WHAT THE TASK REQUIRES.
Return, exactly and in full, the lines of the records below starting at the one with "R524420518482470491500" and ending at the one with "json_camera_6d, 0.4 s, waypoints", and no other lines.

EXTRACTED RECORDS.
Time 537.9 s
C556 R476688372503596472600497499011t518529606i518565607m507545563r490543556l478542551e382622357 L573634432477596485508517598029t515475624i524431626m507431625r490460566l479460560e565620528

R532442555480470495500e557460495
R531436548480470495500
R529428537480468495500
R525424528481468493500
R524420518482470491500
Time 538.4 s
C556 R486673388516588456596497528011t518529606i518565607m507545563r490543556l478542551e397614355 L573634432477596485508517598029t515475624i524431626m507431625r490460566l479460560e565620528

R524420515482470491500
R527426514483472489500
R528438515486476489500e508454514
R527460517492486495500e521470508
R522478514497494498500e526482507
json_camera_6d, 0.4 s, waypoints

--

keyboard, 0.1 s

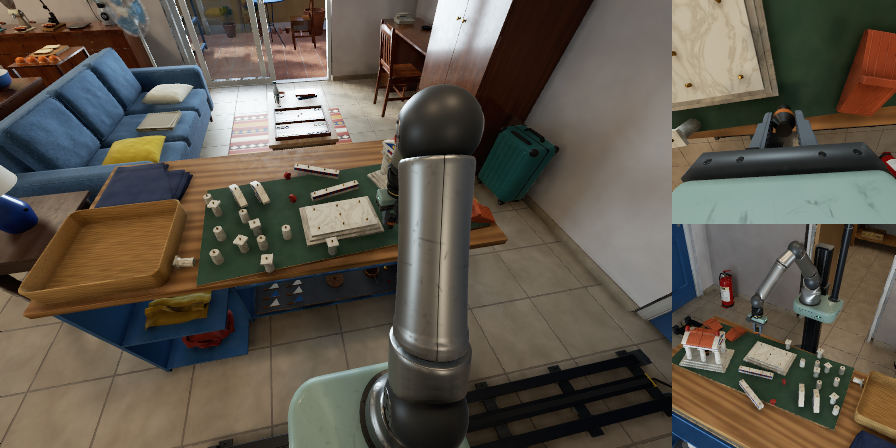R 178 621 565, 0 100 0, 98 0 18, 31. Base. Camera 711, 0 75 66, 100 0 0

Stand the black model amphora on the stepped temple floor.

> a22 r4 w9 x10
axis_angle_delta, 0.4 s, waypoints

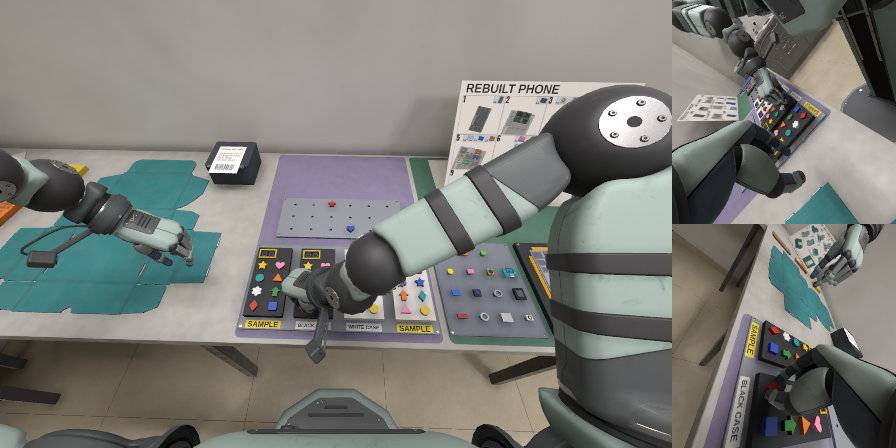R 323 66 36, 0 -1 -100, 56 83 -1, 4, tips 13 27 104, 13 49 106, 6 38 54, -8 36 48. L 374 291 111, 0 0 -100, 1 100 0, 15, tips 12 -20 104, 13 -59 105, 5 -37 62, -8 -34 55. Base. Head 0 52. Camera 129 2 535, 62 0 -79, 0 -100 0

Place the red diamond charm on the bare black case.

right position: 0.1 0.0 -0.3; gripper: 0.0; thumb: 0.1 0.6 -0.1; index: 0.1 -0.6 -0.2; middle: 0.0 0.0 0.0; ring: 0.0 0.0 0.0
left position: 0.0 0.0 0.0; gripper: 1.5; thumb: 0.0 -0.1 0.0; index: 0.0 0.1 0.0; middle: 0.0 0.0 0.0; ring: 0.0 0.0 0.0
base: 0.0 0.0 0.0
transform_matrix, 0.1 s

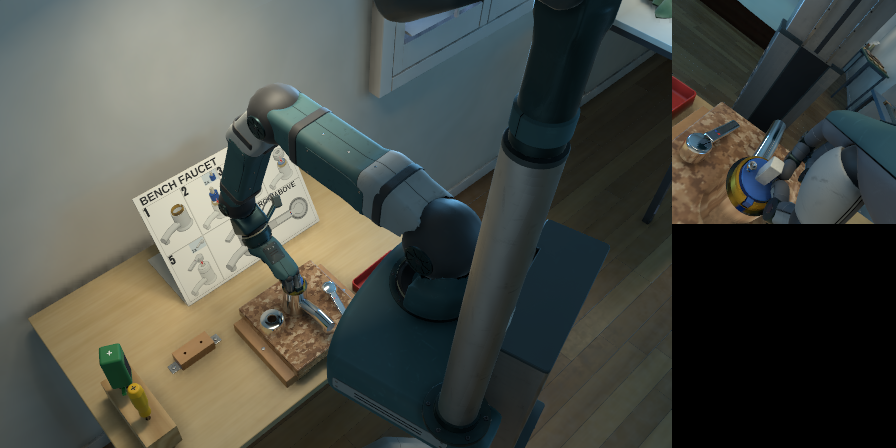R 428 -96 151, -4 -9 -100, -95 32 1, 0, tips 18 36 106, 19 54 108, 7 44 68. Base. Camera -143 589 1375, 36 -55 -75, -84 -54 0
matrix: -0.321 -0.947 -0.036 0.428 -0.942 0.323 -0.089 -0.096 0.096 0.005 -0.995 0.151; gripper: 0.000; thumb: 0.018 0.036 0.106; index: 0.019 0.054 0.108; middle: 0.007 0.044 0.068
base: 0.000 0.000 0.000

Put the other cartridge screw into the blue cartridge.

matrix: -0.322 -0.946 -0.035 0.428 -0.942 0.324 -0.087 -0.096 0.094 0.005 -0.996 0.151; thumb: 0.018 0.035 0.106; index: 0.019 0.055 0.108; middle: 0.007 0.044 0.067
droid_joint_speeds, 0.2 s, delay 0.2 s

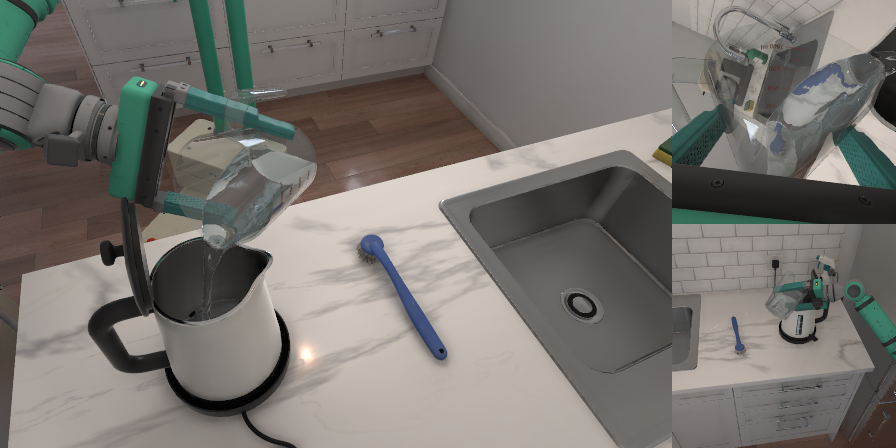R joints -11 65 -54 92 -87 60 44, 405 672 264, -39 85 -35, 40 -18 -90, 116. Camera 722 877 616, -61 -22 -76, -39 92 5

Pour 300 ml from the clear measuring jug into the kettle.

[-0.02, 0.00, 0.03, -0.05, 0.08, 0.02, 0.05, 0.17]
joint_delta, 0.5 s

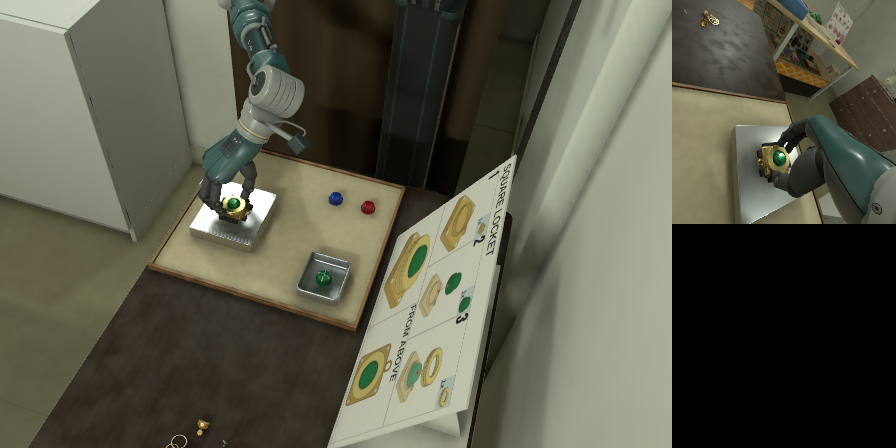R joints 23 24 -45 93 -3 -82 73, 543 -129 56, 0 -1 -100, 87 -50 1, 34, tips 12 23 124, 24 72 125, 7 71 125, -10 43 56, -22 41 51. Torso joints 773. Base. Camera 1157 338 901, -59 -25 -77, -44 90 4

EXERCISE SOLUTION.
R524420518482470491500
Time 538.4 s
C556 R486673388516588456596497528011t518529606i518565607m507545563r490543556l478542551e397614355 L573634432477596485508517598029t515475624i524431626m507431625r490460566l479460560e565620528

R524420515482470491500
R527426514483472489500
R528438515486476489500e508454514
R527460517492486495500e521470508
R522478514497494498500e526482507
json_camera_6d, 0.4 s, waypoints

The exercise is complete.